Methods for numerically calculating the propagation of waves include the Finite Element Method (FEM) and the $k$-space method. These methods assume that waves propagate infinitely, but in actual simulations, waves propagate within a finite grid. This can cause reflections at the boundaries. To solve this, grids can be set much larger than the actual region of interest, or boundary conditions can be applied to prevent wave reflections. These boundary conditions are called Absorbing Boundary Conditions.

Formulation

Consider the following wave equation.

$$ \dfrac{\partial ^{2}}{\partial t^{2}} u(x,t) = c^{2} \dfrac{\partial ^{2}}{\partial x^{2}} u(x,t) \quad \text{for } (x, t) \in \mathbb{R} \times [0, \infty) $$

Suppose this is simulated in a finite grid space $[0, 1] \times [0, T]$. If we divide the $x$-axis space into $M$ segments, it becomes $\Delta x = 1/M$, and if we divide time into $N$ segments, it becomes $\Delta t = T/N$. The discretization of the solution $u$ of the wave equation is called $U_{i}^{n} = u(i \ast \Delta x, n \ast \Delta t)$. In this case, $i = 0, 1, \cdots, M$ and $n = 0, 1, \cdots, N$. The absorbing boundary condition is as follows.

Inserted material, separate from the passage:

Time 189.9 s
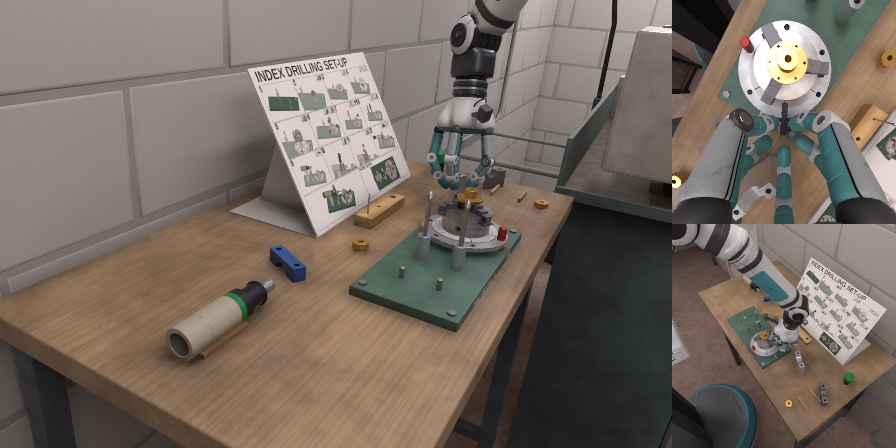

$$ U_{0}^{n+1} = U_{1}^{n} + \dfrac{\left(c \Delta t - \Delta x \right)}{\left(c \Delta t + \Delta x \right)} \left( U_{1}^{n+1} - U_{0}^{n} \right) $$

$$ U_{M}^{n+1} = U_{M-1}^{n} + \dfrac{\left(c \Delta t - \Delta x \right)}{\left(c \Delta t + \Delta x \right)} \left( U_{M-1}^{n+1} - U_{M}^{n} \right) $$

Explanation

The results of applying absorbing boundary conditions in 1D and 2D are as follows.

Derivation¹

Let’s reorganize the wave equation as follows.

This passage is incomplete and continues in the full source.